String can also be quoted using a double quote. When using double quote, any variables in the form $‹variableName› or ${‹variableName›} will be evaluated and its value used.

<?php
$x = 3;
echo "I bet you\n ${x} dollars";

/* output:
I bet you
 3 dollars
 */
?>

Escape character sequence such as {\n, \r, \t} will also be interpreted when using double quote.

Heredoc & Nowdoc: Quoting Long Text

If you have a large block of text, you can use a form called “heredoc”.

You start the quote delimiter by <<<randomLetterSequence and end it by the same letter sequence, followed by a semicolon, on a line by itself.

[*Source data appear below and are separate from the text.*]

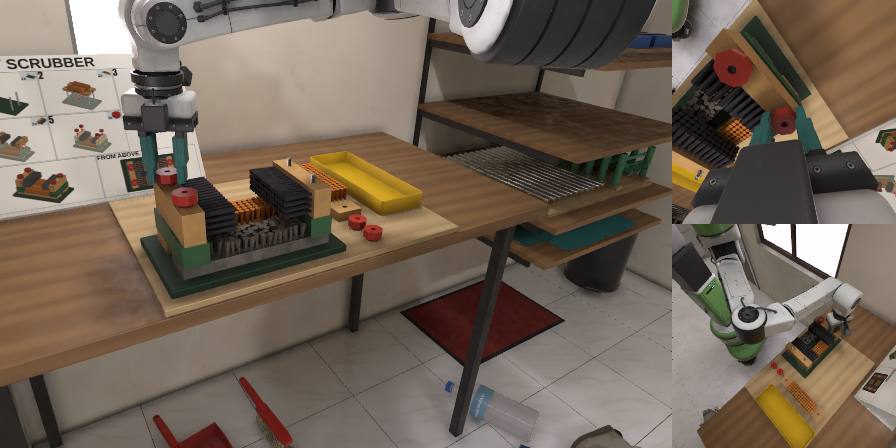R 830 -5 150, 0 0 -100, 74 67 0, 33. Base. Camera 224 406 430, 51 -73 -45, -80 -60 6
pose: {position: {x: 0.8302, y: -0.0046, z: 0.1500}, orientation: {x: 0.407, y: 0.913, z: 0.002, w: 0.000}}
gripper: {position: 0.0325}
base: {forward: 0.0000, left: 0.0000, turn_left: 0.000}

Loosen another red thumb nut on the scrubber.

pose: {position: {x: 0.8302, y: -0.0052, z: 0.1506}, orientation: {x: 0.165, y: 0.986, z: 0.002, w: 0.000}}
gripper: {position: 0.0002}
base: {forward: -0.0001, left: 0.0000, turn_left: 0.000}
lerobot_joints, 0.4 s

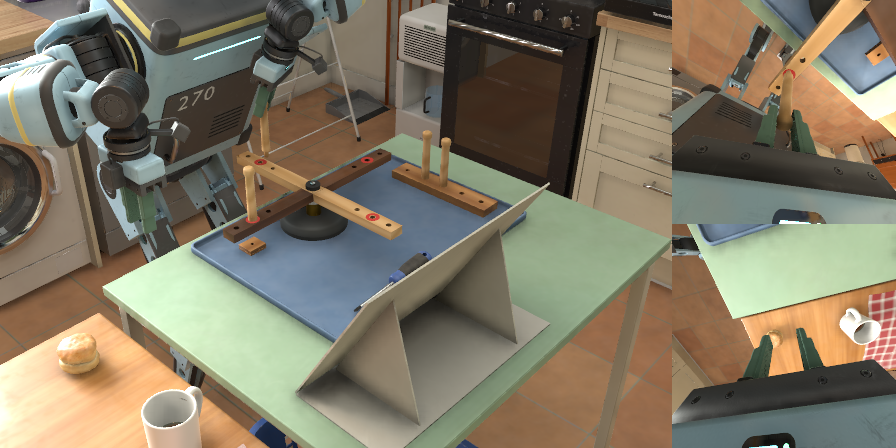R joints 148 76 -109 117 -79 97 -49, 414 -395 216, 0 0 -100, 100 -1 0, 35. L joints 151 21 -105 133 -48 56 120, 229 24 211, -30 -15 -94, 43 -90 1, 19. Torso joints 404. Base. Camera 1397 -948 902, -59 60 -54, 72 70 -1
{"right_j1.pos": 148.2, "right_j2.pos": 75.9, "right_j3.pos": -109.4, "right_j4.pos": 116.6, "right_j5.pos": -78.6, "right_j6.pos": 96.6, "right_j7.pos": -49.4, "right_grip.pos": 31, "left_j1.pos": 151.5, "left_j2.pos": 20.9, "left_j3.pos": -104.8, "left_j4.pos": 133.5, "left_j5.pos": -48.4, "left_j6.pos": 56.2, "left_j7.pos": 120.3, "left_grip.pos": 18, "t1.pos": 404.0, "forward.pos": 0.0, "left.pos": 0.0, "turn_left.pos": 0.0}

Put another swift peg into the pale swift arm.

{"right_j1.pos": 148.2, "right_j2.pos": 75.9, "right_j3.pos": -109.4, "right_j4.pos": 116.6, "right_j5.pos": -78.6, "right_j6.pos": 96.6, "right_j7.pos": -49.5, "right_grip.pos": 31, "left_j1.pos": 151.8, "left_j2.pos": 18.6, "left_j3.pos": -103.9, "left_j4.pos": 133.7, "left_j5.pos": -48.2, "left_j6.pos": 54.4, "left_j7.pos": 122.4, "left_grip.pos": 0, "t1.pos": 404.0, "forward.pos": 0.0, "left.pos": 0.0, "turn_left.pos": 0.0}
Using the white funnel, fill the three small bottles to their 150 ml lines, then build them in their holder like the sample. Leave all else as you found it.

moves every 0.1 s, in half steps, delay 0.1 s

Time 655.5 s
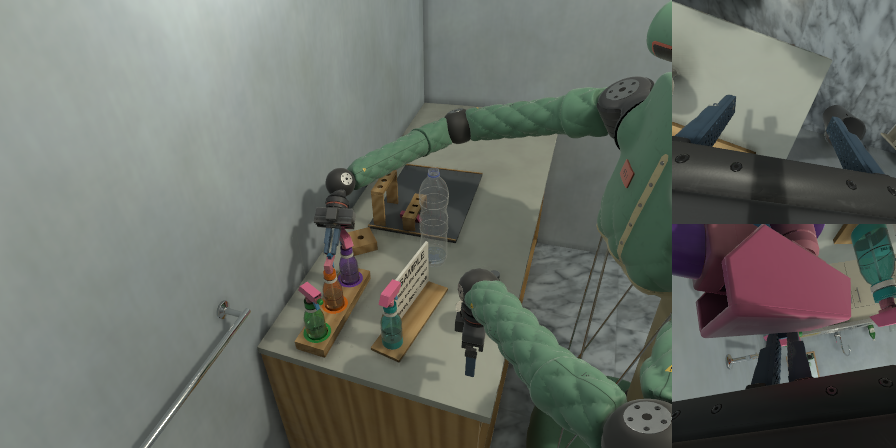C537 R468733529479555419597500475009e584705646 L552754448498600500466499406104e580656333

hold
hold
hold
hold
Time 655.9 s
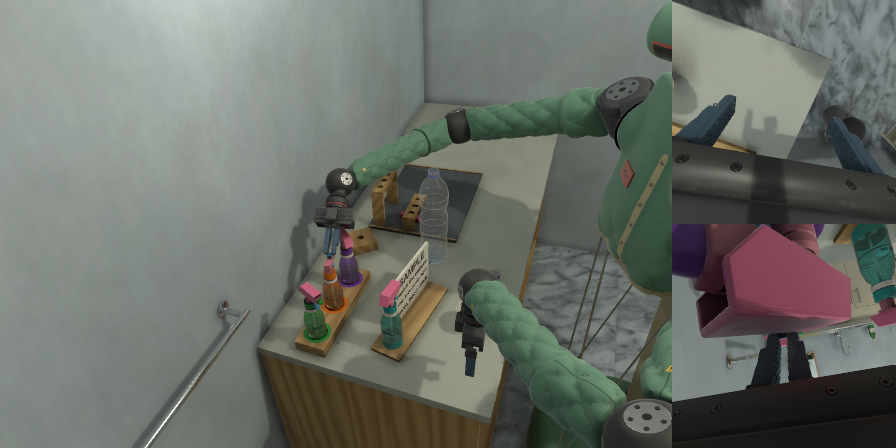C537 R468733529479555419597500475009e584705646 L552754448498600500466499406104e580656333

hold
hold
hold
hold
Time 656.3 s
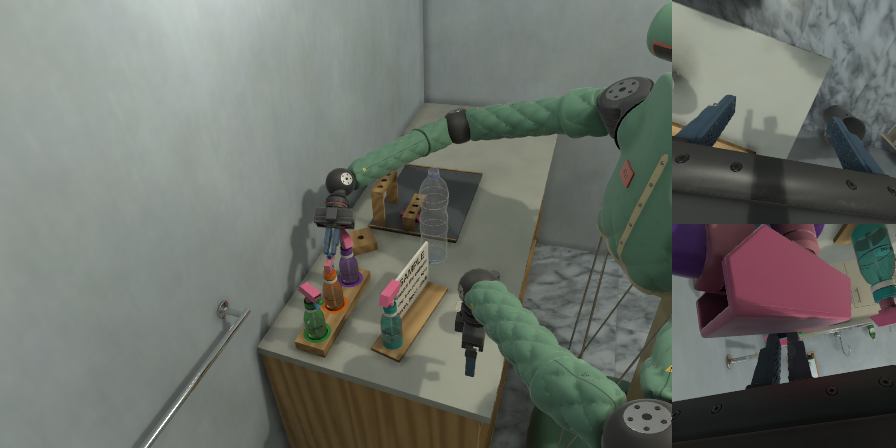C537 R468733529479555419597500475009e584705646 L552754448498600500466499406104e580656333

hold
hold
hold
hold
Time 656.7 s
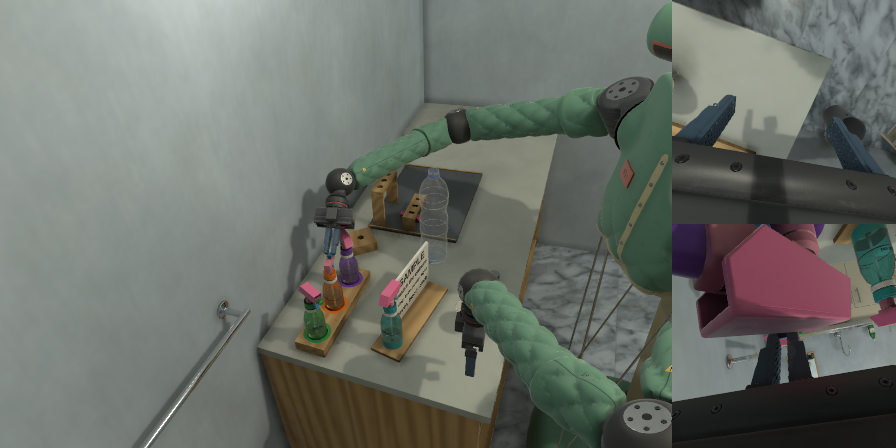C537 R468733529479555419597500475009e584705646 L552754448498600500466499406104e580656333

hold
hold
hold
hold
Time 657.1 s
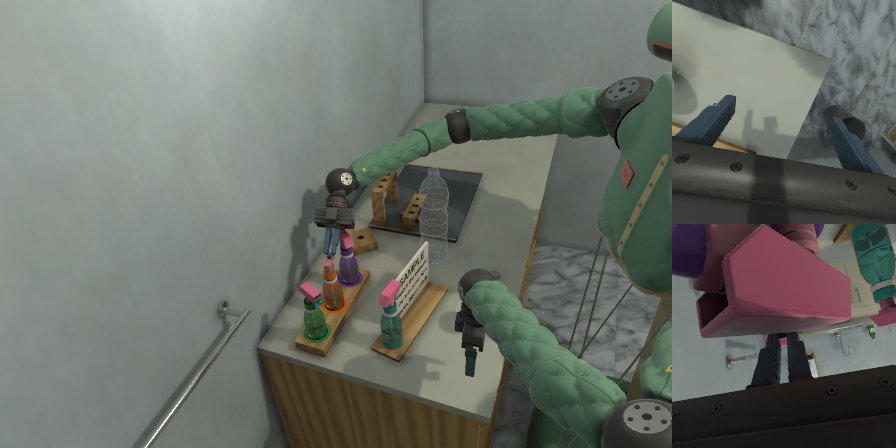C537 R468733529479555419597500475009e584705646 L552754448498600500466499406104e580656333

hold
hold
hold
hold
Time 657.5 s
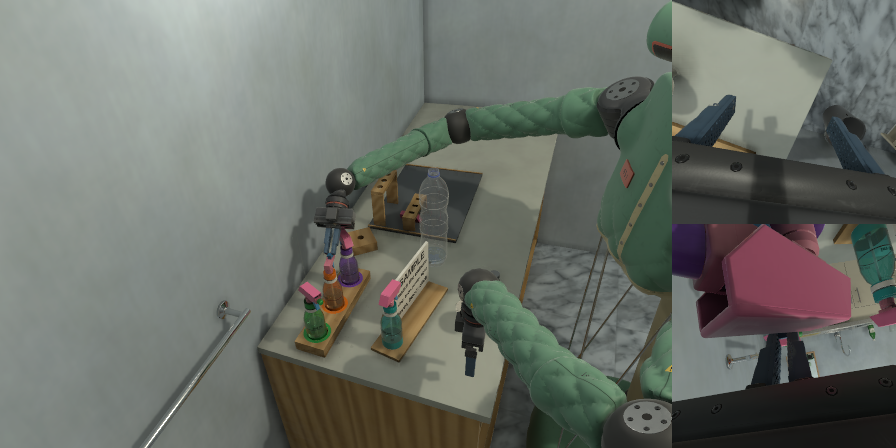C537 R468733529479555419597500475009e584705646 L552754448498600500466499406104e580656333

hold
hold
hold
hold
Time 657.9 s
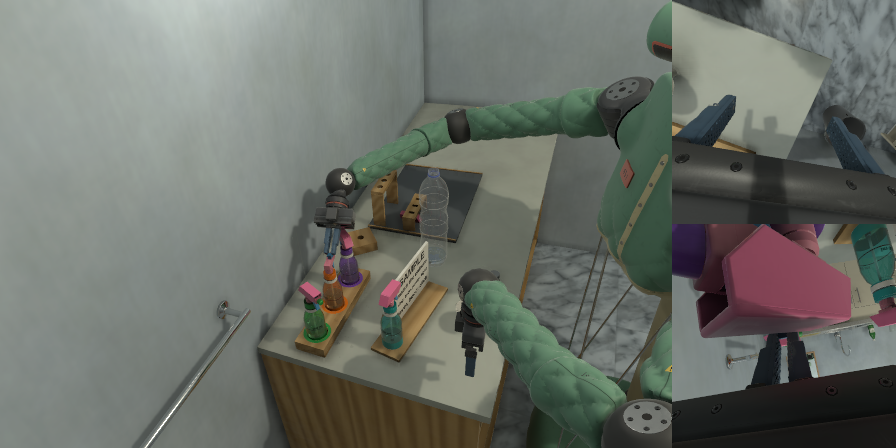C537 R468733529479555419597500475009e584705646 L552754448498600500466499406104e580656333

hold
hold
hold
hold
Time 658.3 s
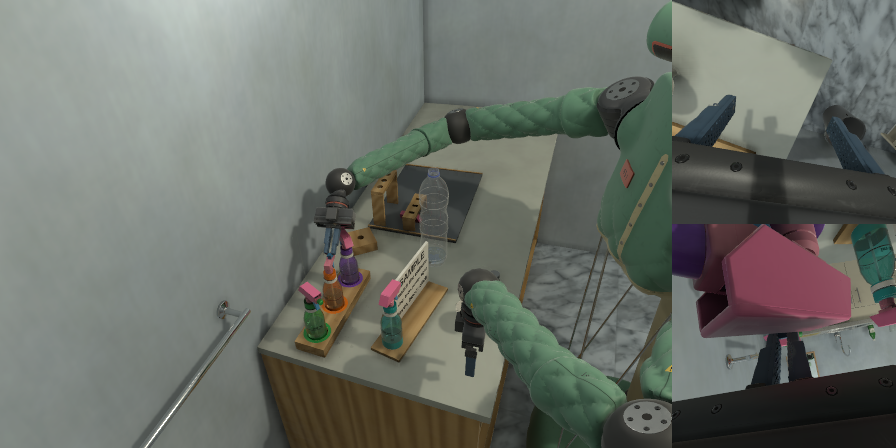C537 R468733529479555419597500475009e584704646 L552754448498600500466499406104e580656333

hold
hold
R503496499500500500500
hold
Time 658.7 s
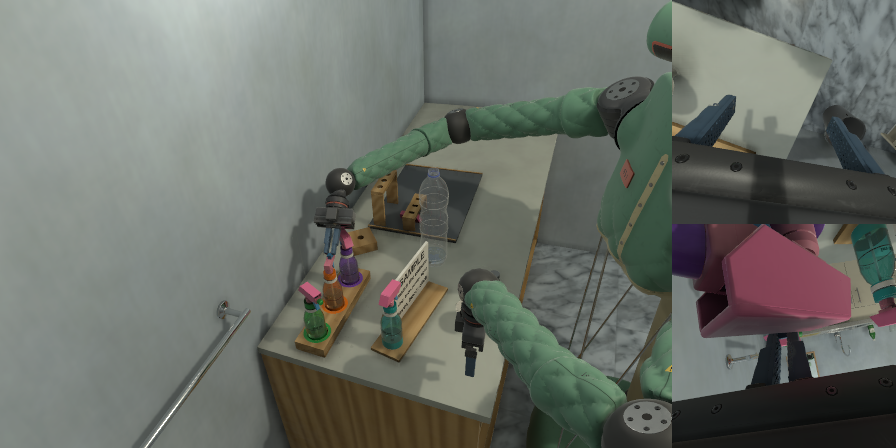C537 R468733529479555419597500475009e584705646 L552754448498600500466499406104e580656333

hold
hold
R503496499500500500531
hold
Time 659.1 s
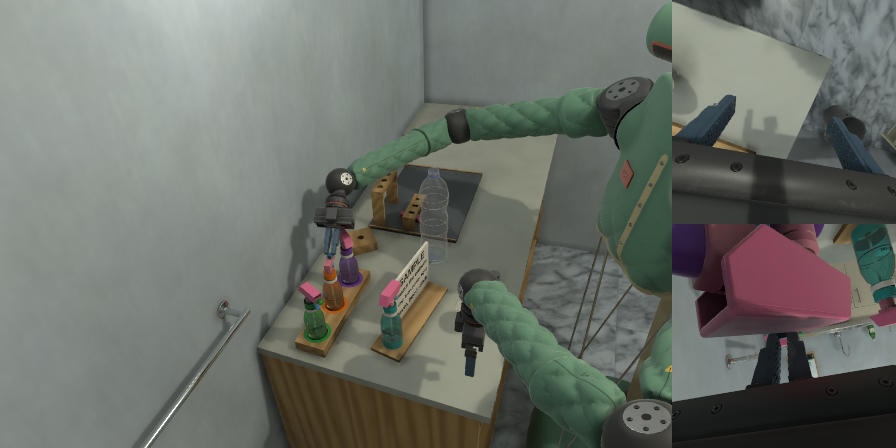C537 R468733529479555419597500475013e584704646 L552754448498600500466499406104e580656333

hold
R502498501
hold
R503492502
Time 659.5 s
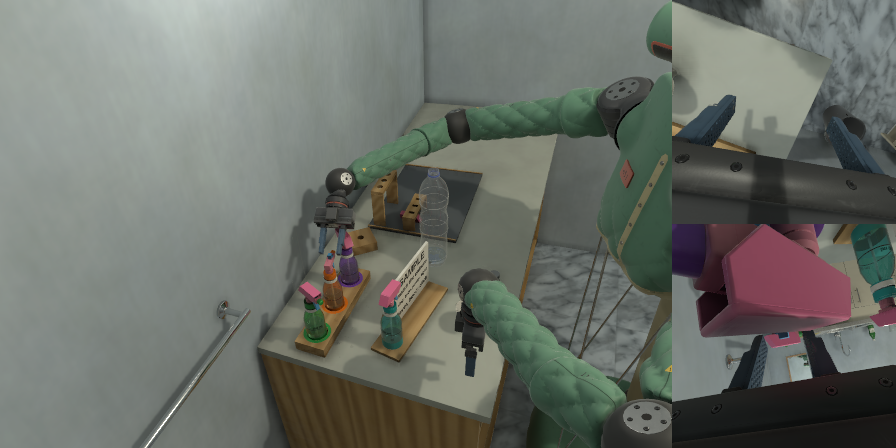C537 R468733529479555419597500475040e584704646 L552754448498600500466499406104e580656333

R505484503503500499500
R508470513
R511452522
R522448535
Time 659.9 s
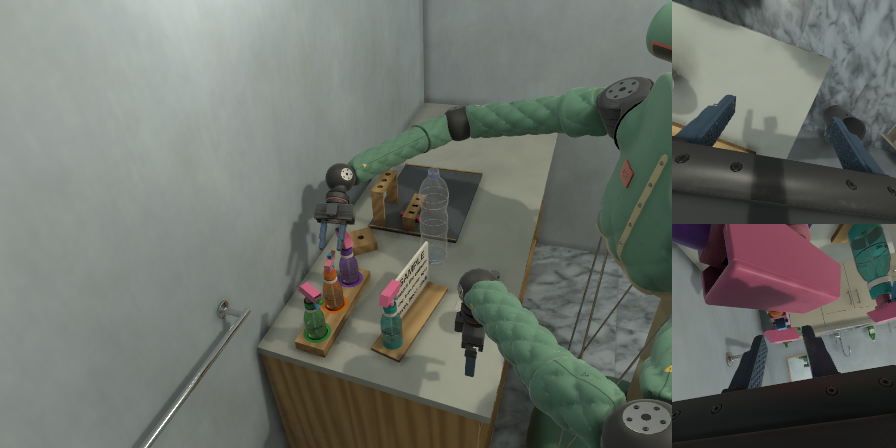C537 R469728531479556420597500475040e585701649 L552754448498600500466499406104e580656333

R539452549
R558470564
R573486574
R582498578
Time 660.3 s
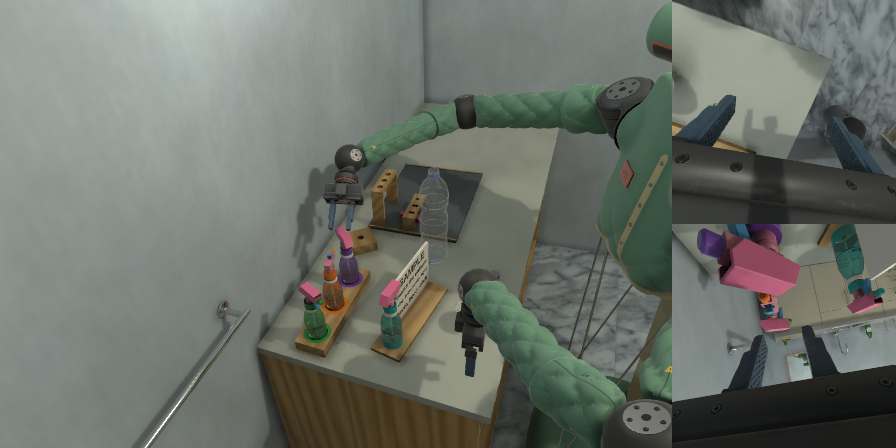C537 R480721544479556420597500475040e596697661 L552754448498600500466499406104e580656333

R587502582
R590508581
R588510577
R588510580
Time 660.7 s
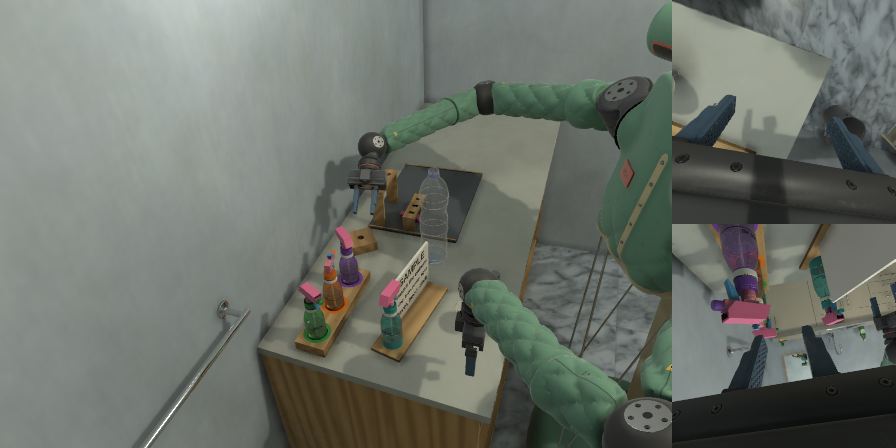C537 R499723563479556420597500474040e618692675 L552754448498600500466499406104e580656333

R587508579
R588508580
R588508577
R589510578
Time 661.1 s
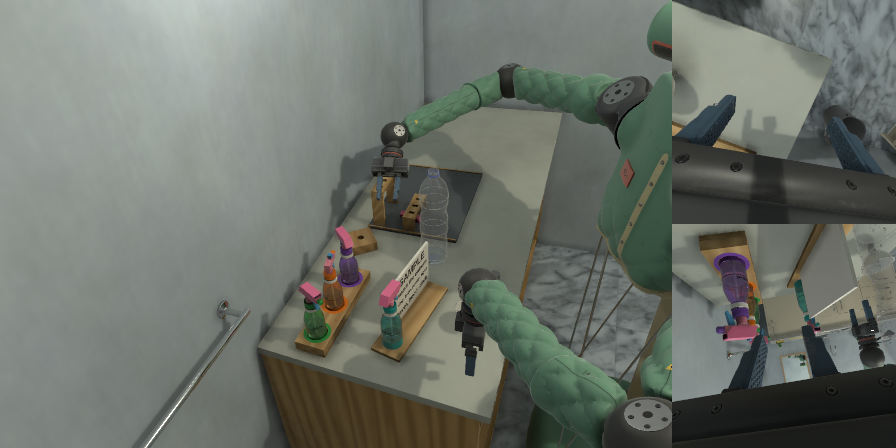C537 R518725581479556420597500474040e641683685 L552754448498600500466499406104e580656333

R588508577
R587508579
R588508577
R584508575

Example:

<?php
$herName = 'Alice';

$longText = <<<HHHHH
'and what is the use of a book,' thought $herName
'without pictures or conversation?'.
HHHHH;

echo $longText;
?>

The output of above is this:

'and what is the use of a book,' thought Alice
'without pictures or conversation?'.

Note that in the above, we used this random string: HHHHH for the delimiter. The ending delimiter must be exactly that followed by a semicolon, on a line by itself. No other chars can be there.

Heredoc is especially useful for large block of text (such as a template) that may itself contain many single quotes or double quotes.

Variables inside heredoc will still be interpreted (replaced by their values). Same for escape sequences (⁖ {\n, \t, …}).

Nowdoc: Literal Quoting

To not have variables interpreted, use a form called “nowdoc”. The syntax is the same as heredoc, except you start it like this <<<'anyLetterSequence'. Example:

<?php
$herName = 'Alice';

$longText = <<<'HHHHH'
'and what is the use of a book,' thought $herName
'without pictures or conversation?'.
HHHHH;

echo $longText;
?>

The output of above is this:

'and what is the use of a book,' thought $herName
'without pictures or conversation?'.